Scanlon was staring with his head cocked to one side, as if this put a lot of things in a perspective that he hadn’t seen before. “Go on, Koh,” he said. “That’s a thought, now. So it was all inevitable, you’re telling us?”

Koh shrugged. “Eventually. But the West itself speeded up the process.”

“How come?” McCain asked.

“You made the Third World into colonies and held it back for centuries. But in doing that you were compressing a spring. And when the spring was released after the Second World War, nothing could contain the energy and the urgency to make up for lost time. In half a century Asia went through social changes that had taken the West a thousand years. America lost confidence in itself—the very thing we had admired most. You made the same mistake that the British had a hundred years before.”

“Trust the Brits to be at the bottom of it,” Scanlon muttered.

Koh went on, “The power and wealth of their ruling class was tied to industries that were becoming obsolete. Instead of adapting and moving with the times, they tried to entrench themselves around technology that was being superseded. It can’t work. Neither the lion nor the zebra can stop evolving and hope to survive. One would starve; the other would be eaten.” It was true, McCain thought to himself. While the two powers that represented the culmination of the Old World remained deadlocked in their military stalemate, the forerunners of the New were racing ahead with developing the energy-dense, nuclear-based industries that would power the twenty-first century and carry mankind across the Solar System.

“Different dogs have their days,” Scanlon said.

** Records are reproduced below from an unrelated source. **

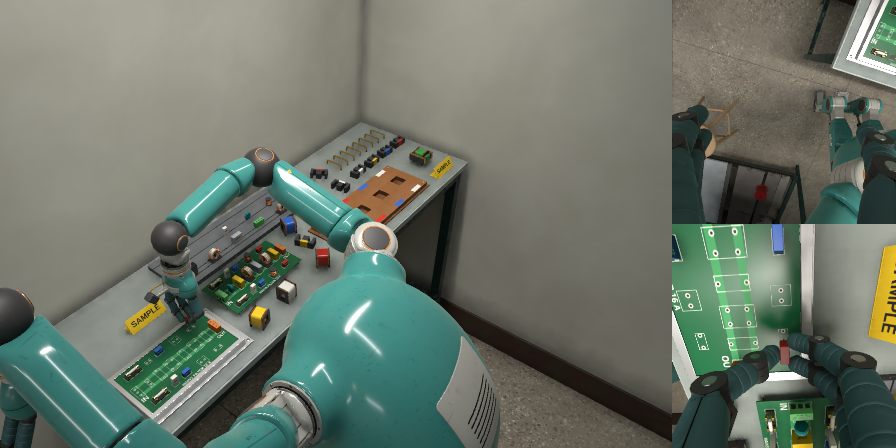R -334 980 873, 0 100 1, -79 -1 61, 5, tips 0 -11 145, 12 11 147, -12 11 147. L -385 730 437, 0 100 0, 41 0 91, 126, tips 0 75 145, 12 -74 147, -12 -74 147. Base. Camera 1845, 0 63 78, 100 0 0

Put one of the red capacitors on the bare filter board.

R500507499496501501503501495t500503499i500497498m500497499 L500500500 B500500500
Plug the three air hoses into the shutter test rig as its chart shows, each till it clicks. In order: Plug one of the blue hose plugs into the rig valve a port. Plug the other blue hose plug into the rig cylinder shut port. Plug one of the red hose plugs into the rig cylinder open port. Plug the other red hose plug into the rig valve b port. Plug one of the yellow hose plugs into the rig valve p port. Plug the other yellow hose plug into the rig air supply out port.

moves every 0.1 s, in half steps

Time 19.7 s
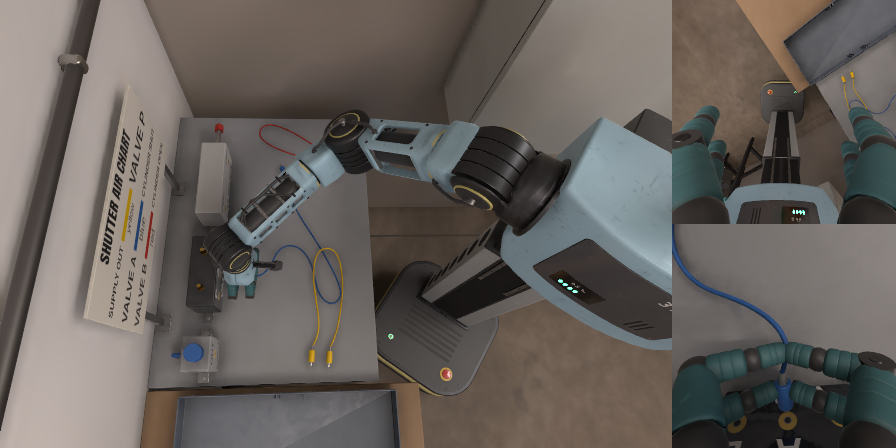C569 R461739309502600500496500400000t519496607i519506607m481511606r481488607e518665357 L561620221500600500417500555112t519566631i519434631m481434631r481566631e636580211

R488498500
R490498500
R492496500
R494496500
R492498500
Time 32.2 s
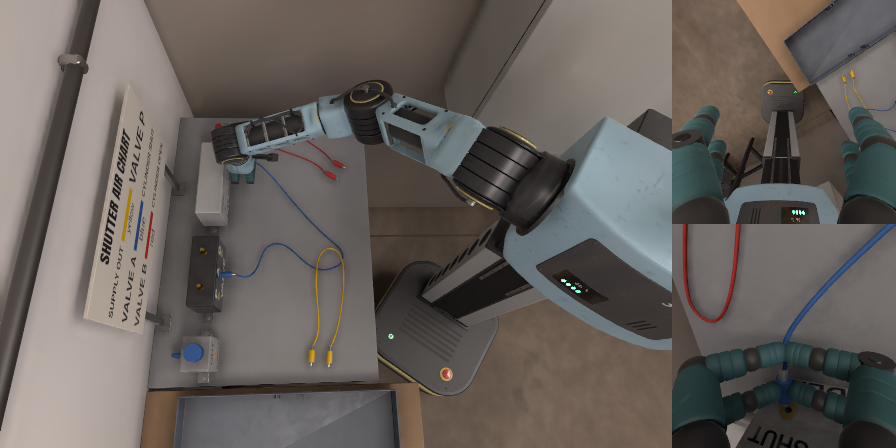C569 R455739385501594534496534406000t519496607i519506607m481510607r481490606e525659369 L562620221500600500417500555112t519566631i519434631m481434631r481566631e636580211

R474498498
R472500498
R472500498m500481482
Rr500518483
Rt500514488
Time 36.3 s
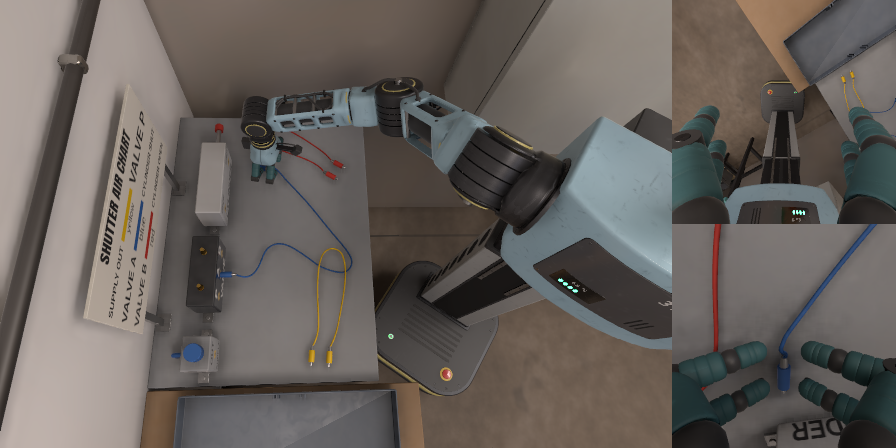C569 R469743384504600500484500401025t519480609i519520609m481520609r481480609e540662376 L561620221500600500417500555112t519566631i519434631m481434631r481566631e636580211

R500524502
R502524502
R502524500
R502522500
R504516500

“Quite,” Koh said. “Likewise, human culture as a whole is all the time evolving, but it doesn’t evolve evenly, everywhere at once. It’s like an amoeba, where first one part moves, than another. The center of action shifts from place to place, and so civilizations rise and fall: the East and Middle East long ago, Greece, Rome, and the classical civilizations of the Mediterranean, the power struggles of Europe, and the rise of America. But there was no law of nature which said that once the focus shifted to America, it had to remain there forever. What we’re seeing is simply the next step in the process. The era of Western civilization that sprang from the European Renaissance a thousand years ago is over. . . . Actually, the term is a misnomer. What happened back at that time was not the
rebirth
of anything. It was the
birth
of a completely new culture. Oh, true, a new civilization might pick up a few stones that suit its needs from the rubble of an old one, but that’s not the same thing as rebuilding it. . . .” Koh sat back and smiled through the cloud that was beginning to engulf him. He held out an upturned hand in a gesture that could have meant anything, and an ecstatic light crept into his eyes. “They must free their souls to soar . . .” He paused, looking at the other two for a moment as if they had suddenly materialized there from nowhere. Then he carried on, his voice rising and falling in cadences of lyrical rapture: “. . . unfettered essence of distilled turpentine.”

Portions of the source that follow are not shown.